Heute wird Glietsch, wie an jedem zweiten Montag, neben seinem Senator im Innenausschuss sitzen und Fragen der Politiker beantworten – immer leise, präzise, sachlich und gut vorbereitet. Die meiste Kritik, die Glietsch von der Opposition in den letzten Jahren einstecken musste, war parteitaktisch motiviert. Und wenn sich mal alle einig waren, wie beim als überzogen eingestuften Einsatz im einst besetzten Haus Brunnenstraße 183, rührte Glietsch das gar nicht. Die 548 Beamten seien alle gerechtfertigt gewesen, sagte Glietsch, hinterher sei man immer schlauer. Punkt.

Stärke zeigen, ist eines seiner Erfolgsgeheimnisse. Während immer das „Konzept der ausgestreckten Hand“ gelobt wird, mit dem Glietsch den Kreuzberger 1. Mai befriedete, gehört die Stärke untrennbar dazu – allerdings ist sie dort erst dann zu sehen, wenn die Randalierer zum Stein greifen. Dann greifen sich spezielle Festnahmetrupps die Täter aus der Menge – und zwar in Massen – bis Ruhe ist.

Mehr als über die Kreuzberger Randale ärgert sich Glietsch über Fußballhooligans – und bestimmte Vereine. Mehrfach mussten in diesem Jahr 1000 Beamte oder mehr Drittligaspiele sichern, weil sich die Fans prügeln. Wasserwerfer und behelmte Hundertschaften vor dem Stadion findet Glietsch überhaupt nicht gut. „Es ist dem Steuerzahler auf Dauer nicht zuzumuten, dass Fußballspiele dieser Art mit derart hohem Aufwand polizeilich begleitet werden müssen.“ Über den Irrsinn, dass bestimmte Drittligaspiele weit mehr Betreuung benötigen als Spiele in der Bundesliga, hat sich der gebürtige Hesse geärgert – so politisch hat er sich in den vergangenen fünf Jahren selten geäußert.

Die beiden Gewerkschaften werfen ihm vor allem vor, sich zu wenig für mehr Polizisten einzusetzen. Doch unter Personalabbau leiden alle in der Stadt – das Lamento findet deshalb kaum Gehör. Vergessen ist auch der Streit zu Glietschs Amtsantritt. Nur sein SPD-Parteibuch habe den Ausschlag gegeben, nörgelten damals viele, die lieber Vizepräsident Gerd Neubeck zum Chef gemacht hätten. Für Glietsch spricht, dass Neubeck die Zurücksetzung geschluckt hat und klaglos weitergemacht hat als Vize. Auch sonst dringt anders als bei seinen Vorgängern wenig Ärger aus dem Präsidium am Platz der Luftbrücke nach draußen.

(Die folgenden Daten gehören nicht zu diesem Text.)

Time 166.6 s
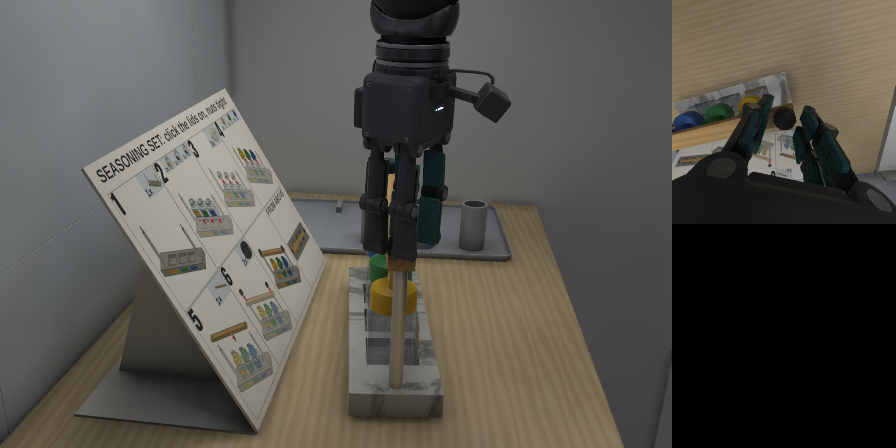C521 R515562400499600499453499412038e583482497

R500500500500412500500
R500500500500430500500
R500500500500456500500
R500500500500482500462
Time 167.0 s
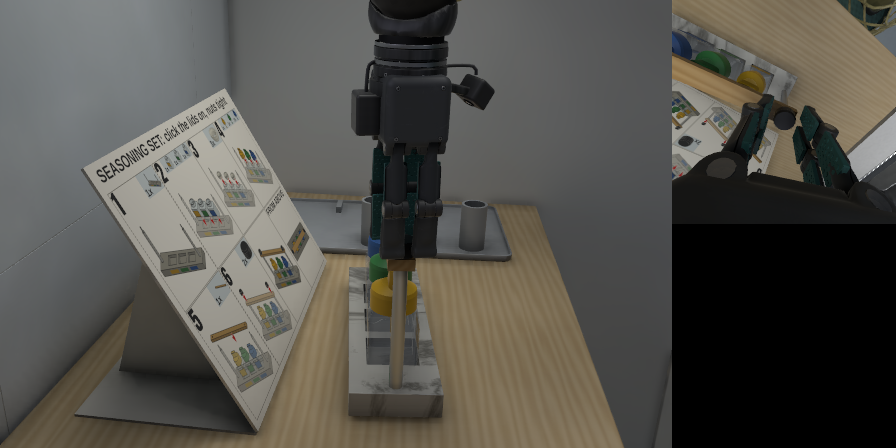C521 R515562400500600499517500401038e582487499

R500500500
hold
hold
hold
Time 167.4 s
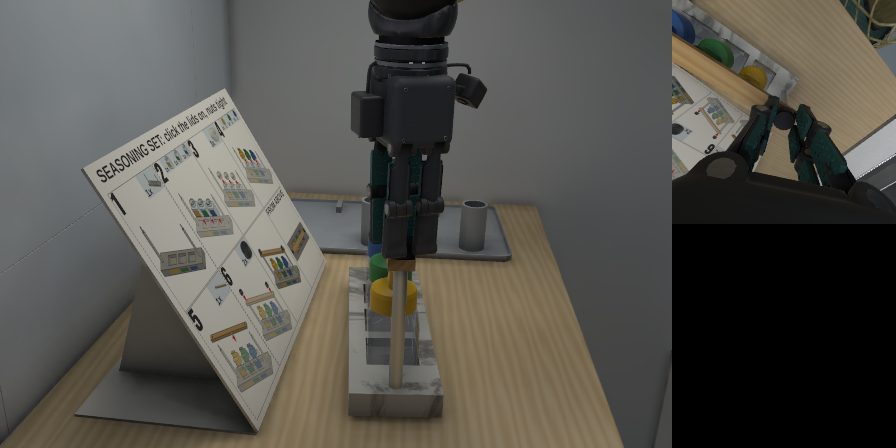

Strikt hat Glietsch den Verdacht ausgeräumt, bei der Polizei herrsche ein Korpsgeist. Unter der Hand halten manche (Betroffene) die Linie des Präsidenten für zu starr, jedwede Verfehlung eines Beamten, und wenn sie nur auf unbewiesenen Verdächtigungen beruht, sofort als Pressemeldung zu veröffentlichen. So wurden 2006 vier hochrangige Beamte versetzt, weil sie Gratiskarten für Konzerte angenommen haben sollen. Vor Glietsch war alles anders gewesen: Verfehlungen wurden von Hagen Saberschinsky gedeckelt – bis sie durch Indiskretionen doch herauskamen. Dies will Glietsch vermeiden.

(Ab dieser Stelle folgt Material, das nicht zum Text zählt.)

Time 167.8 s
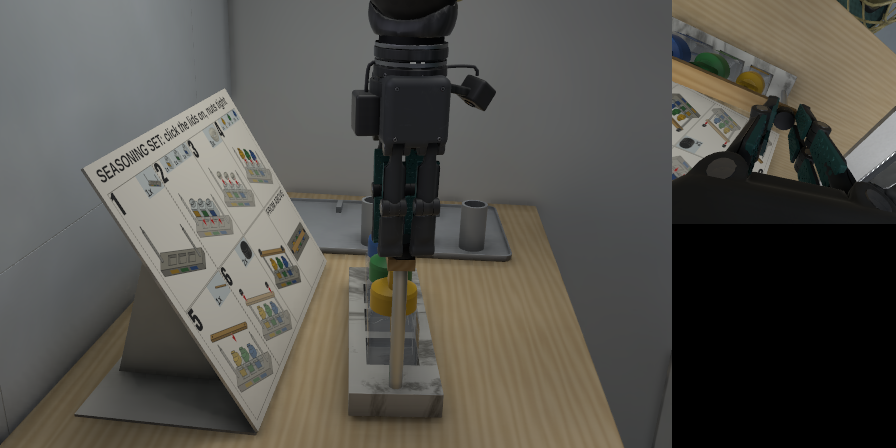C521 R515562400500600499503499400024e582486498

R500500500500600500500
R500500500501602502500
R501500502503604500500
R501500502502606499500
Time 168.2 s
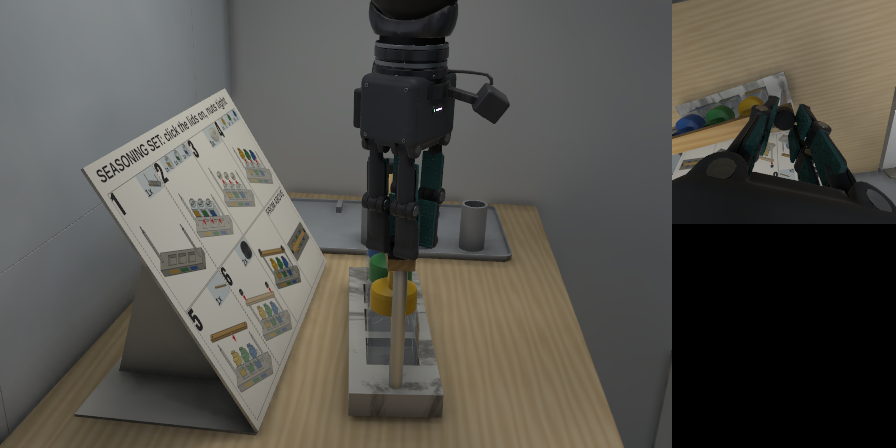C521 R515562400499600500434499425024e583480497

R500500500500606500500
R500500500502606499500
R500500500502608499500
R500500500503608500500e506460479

2011 wird Glietsch 64, und zwar am 2. Mai. Ein eingespieltes Ritual wird also weitergehen: Innensenator Körting kann seinem Präsidenten bei der traditionellen Pressekonferenz nach dem 1. Mai also weiterhin zu einem gelungenen Einsatz und zuvor zum Geburtstag gratulieren.